Falling Angel
- First edition
- Author: William Hjortsberg
- Language: English
- Publisher: Harcourt Brace Jovanovich
- Publication date: 1978
- Publication place: United States
- Media type: Print
- OCLC: 873367495
- Preceded by: Toro! Toro! Toro! (1974)
- Followed by: Tales & Fables (1985)

= Falling Angel =

Book by William Hjortsberg

Falling Angel is a 1978 horror novel by American writer William Hjortsberg. Written in a hardboiled detective style with supernatural themes, it was adapted into the 1987 film Angel Heart.

== Background ==
Falling Angel came out to a muted reception in hardback in 1978, but gained a much wider audience the following year with its paperback release. It was eventually followed by Angel's Inferno, published posthumously in 2020, in which Harry Angel attempts to make sense of his past and track down his greatest enemy.

==Plot==
The plot unrolls in New York state in 1959. Down and out private investigator Harry Angel is hired by a mysterious client, Louis Cyphre, via the law firm of Herman Winesap, to find a missing crooner named Johnny Favorite.

Johnny Favorite rose to swift fame before the Second World War, but has not been seen since he was critically wounded during a 1943 Luftwaffe raid on Allied forces in Tunisia, after which he was returned to the US in a vegetative state. Cyphre has received information that Favorite may be a patient at the Emma Dodd Harvest Memorial Clinic in Poughkeepsie, but has not been allowed access to him.

After some investigation, Angel discovers that Favorite was indeed a patient at the clinic, but was released into the care of a man called Edward Kelly. Angel searches New York for Kelly and the rest of Favorite's old friends, an investigation that leads him into a disturbing occult milieu. He learns that Favorite's girlfriend, Margaret Krusemark, is an occultist and practitioner of black magic, as was Favorite himself; legend has it that the crooner once conjured the Devil during a Black Mass. As one by one, Favorite's old associates are murdered during the course of the enquiry, Angel begins to fear that he is being framed for their deaths.

Finally, Angel is confronted with the truth: that he himself is Johnny Favorite. Having summoned the Devil during a Black Mass and agreed to trade his soul for fame and success in the music business, he rose to fame as a singer, but his career was cut short by the war. Left with amnesia after his injury in 1943, and with the help of his friends, he has reinvented himself in order to escape his contract with Louis Cyphre - or Lucifer. Since then, Cyphre has been tracking him, killing all his old friends and leading him to this moment of discovery. The book culminates in Angel's arrest for the murders, for which there is conclusive evidence of his guilt.

== Reception ==
The novel was enthusiastically received on publication. Rafe McGregor describes Falling Angel as "exemplary occult detection." Stephen King is quoted as having described it: "as if Raymond Chandler had written The Exorcist."

Other reviews:

- Review by Stanley Wiater in Fangoria, August 1982
- Review by Karl Edward Wagner in Rod Serling's The Twilight Zone Magazine, May–June 1983; reprinted in The Weird Fiction Review, Fall 2024
- Review by John Duffty in Paperback Inferno, vol. 7, no. 4
- Review by William F. Nolan in Horror: 100 Best Books (1988)
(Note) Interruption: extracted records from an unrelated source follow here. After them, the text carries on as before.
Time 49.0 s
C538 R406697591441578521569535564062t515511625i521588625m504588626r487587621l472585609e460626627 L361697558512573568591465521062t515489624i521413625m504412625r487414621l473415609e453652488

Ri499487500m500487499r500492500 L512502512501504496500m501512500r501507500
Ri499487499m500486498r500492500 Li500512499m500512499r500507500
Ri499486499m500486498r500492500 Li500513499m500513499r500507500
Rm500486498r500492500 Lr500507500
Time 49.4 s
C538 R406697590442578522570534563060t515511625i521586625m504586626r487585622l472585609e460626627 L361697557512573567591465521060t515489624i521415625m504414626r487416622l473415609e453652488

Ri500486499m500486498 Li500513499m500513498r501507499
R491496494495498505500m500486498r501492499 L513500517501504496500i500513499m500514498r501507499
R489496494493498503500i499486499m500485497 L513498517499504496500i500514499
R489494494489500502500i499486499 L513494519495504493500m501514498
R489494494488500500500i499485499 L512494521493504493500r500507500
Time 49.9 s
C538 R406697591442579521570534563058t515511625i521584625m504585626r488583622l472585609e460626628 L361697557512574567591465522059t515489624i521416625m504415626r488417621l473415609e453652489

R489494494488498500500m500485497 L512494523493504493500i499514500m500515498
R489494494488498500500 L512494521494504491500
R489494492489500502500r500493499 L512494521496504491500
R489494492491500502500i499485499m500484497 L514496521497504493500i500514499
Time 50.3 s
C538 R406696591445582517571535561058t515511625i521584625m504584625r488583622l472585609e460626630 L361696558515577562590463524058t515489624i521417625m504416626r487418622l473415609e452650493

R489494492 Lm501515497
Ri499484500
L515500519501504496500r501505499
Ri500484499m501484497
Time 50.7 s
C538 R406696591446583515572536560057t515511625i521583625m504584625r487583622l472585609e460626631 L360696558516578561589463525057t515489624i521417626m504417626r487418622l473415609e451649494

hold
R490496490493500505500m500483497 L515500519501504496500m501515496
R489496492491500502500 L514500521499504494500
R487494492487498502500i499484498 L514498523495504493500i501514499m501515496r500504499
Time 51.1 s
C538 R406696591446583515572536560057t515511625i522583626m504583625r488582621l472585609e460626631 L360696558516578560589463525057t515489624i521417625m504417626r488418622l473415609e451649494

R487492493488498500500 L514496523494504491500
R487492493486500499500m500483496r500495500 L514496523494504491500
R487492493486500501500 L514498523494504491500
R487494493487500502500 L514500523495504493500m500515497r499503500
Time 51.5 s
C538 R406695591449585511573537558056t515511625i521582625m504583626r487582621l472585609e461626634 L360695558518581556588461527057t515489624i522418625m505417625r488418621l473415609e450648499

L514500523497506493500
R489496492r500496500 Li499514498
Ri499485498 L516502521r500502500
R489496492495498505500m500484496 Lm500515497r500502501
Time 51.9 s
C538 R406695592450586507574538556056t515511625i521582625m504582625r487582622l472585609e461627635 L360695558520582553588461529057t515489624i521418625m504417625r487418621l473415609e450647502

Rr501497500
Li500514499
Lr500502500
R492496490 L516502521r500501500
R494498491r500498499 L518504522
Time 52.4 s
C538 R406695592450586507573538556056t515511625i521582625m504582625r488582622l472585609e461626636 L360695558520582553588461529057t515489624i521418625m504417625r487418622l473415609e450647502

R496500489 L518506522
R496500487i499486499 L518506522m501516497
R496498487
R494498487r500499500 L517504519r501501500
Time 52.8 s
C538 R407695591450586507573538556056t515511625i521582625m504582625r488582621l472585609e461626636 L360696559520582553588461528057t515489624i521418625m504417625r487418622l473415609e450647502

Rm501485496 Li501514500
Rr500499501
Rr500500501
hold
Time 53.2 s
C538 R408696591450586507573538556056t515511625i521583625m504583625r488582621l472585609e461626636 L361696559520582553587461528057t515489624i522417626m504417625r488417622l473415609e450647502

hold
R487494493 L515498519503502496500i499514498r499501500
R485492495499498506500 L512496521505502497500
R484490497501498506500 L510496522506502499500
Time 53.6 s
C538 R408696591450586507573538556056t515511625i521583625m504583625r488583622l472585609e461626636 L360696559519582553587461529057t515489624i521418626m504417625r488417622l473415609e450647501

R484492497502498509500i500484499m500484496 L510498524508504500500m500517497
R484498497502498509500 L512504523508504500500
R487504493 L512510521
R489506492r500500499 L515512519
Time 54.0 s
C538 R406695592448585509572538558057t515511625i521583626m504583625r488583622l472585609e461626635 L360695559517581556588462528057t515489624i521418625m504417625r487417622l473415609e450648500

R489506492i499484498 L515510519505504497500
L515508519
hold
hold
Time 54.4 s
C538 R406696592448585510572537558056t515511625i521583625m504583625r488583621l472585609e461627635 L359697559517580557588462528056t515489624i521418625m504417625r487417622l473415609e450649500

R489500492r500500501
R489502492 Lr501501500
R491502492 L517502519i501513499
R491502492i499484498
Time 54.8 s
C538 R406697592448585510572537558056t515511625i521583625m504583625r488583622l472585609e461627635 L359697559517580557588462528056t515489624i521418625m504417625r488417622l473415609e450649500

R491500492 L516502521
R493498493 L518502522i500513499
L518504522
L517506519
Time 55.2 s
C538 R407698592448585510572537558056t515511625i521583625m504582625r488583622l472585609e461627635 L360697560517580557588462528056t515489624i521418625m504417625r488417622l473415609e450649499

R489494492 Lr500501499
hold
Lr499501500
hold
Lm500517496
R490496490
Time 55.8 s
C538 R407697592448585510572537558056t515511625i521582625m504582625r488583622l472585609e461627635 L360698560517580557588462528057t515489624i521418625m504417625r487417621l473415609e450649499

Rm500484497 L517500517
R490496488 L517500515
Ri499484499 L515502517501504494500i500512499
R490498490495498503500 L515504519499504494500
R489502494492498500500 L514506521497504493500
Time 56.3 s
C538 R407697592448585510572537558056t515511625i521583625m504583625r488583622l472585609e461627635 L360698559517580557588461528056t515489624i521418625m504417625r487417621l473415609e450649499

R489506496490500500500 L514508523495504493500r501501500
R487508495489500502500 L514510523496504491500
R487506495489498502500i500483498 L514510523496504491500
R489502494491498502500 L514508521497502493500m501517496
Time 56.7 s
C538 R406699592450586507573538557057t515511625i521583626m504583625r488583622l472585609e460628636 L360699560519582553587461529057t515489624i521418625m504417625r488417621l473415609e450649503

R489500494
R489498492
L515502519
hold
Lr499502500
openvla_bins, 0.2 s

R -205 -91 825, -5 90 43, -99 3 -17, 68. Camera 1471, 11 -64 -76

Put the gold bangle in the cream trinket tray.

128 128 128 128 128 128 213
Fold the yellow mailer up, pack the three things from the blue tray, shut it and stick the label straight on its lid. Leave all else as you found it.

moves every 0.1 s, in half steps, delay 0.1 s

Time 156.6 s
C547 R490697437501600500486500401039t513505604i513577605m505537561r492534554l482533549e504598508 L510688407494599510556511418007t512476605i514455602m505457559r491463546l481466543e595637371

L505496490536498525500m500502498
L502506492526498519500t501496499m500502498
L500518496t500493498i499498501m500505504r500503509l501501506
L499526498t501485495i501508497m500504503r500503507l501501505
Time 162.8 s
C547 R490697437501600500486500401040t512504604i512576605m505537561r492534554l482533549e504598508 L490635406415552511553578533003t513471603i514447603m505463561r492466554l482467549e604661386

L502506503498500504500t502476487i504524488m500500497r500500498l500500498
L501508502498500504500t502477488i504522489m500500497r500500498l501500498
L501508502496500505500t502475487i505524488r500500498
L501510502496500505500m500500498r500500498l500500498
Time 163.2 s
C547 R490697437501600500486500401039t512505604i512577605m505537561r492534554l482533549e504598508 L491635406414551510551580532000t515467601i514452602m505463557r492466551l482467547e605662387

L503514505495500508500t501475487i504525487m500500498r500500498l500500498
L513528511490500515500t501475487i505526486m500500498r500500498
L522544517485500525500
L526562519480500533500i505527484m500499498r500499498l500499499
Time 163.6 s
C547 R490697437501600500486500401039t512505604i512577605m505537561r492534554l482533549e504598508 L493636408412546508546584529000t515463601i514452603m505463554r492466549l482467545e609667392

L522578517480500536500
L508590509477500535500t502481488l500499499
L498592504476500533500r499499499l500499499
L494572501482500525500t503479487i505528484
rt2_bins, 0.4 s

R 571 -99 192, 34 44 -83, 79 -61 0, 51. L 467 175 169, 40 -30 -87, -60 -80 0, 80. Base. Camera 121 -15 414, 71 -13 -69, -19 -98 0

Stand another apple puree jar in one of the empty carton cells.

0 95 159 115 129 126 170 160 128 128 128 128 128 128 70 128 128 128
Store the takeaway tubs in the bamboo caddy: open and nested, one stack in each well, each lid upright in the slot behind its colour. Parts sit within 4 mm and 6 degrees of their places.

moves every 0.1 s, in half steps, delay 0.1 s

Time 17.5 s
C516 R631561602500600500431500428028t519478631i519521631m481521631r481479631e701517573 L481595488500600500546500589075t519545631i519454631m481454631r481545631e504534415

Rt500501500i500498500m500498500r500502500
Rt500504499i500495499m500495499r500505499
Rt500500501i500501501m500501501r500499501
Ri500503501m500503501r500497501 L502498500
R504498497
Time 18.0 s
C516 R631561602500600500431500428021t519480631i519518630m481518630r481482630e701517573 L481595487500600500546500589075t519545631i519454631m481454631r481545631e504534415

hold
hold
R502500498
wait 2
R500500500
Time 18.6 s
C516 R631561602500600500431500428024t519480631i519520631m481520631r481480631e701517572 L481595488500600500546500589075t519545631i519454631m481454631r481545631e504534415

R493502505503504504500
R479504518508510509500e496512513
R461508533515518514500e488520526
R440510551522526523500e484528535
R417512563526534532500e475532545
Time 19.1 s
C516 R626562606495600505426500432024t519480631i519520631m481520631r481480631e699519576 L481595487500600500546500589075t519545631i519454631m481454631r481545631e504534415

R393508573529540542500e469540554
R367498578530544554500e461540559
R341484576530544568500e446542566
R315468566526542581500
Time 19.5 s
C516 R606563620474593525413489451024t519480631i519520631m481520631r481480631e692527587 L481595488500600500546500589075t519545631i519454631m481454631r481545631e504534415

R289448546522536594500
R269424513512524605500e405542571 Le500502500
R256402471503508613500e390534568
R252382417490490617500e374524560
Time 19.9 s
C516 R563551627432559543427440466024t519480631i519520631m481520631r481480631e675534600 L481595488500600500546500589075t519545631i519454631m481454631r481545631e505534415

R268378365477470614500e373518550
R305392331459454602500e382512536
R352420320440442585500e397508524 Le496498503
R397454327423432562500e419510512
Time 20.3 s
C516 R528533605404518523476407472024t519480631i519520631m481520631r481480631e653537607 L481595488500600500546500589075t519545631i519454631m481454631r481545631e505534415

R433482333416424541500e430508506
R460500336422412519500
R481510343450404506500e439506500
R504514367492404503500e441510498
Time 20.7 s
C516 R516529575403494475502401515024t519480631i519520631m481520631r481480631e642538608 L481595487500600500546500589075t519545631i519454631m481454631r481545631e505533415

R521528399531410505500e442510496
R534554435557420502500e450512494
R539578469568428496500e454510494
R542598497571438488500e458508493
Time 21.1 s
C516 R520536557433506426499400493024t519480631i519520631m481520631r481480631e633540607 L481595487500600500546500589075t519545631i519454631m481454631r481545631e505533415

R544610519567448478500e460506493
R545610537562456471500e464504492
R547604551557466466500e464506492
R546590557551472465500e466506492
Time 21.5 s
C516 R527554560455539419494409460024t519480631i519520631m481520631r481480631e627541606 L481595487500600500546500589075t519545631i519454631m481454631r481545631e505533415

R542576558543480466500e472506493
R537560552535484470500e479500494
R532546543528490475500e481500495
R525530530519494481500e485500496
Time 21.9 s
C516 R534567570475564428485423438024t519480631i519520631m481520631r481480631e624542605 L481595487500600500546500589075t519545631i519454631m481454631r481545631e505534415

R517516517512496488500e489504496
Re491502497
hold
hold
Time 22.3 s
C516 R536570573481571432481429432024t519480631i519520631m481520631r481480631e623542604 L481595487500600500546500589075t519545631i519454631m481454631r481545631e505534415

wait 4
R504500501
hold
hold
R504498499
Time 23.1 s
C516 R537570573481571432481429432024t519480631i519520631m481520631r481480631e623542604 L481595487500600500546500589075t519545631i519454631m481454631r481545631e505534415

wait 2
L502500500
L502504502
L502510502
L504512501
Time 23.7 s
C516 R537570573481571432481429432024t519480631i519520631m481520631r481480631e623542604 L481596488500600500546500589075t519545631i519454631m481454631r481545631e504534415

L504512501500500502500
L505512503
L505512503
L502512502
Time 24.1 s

- Review by Witold Jabłoński (1998) in Talizman #4-5 1998, p. 140 (in Polish)

==Adaptations==
The book was adapted into a 1987 mystery-thriller film entitled Angel Heart starring Mickey Rourke, Robert De Niro, and Lisa Bonet. The film was written and directed by Alan Parker. It was also adapted into an opera by J. Mark Scearce to a libretto by Lucy Thurber. Titled Falling Angel, it premiered at the Brevard Music Center on June 30, 2016, after having initially been commissioned by the Center for Contemporary Opera in New York. The novel was serialized in digest version in Playboy magazine in 1978, winner of Playboy Editorial Award for Best Major Work.

In May 2026, it was announced that HBO and A24 are developing a series, based on Falling Angel and the sequel Angel's Inferno (2020) by Hjortsberg, with Zac Efron attached to star and Zach Baylin serving as writer. Jonathan van Tulleken is expected to direct several episodes of the series.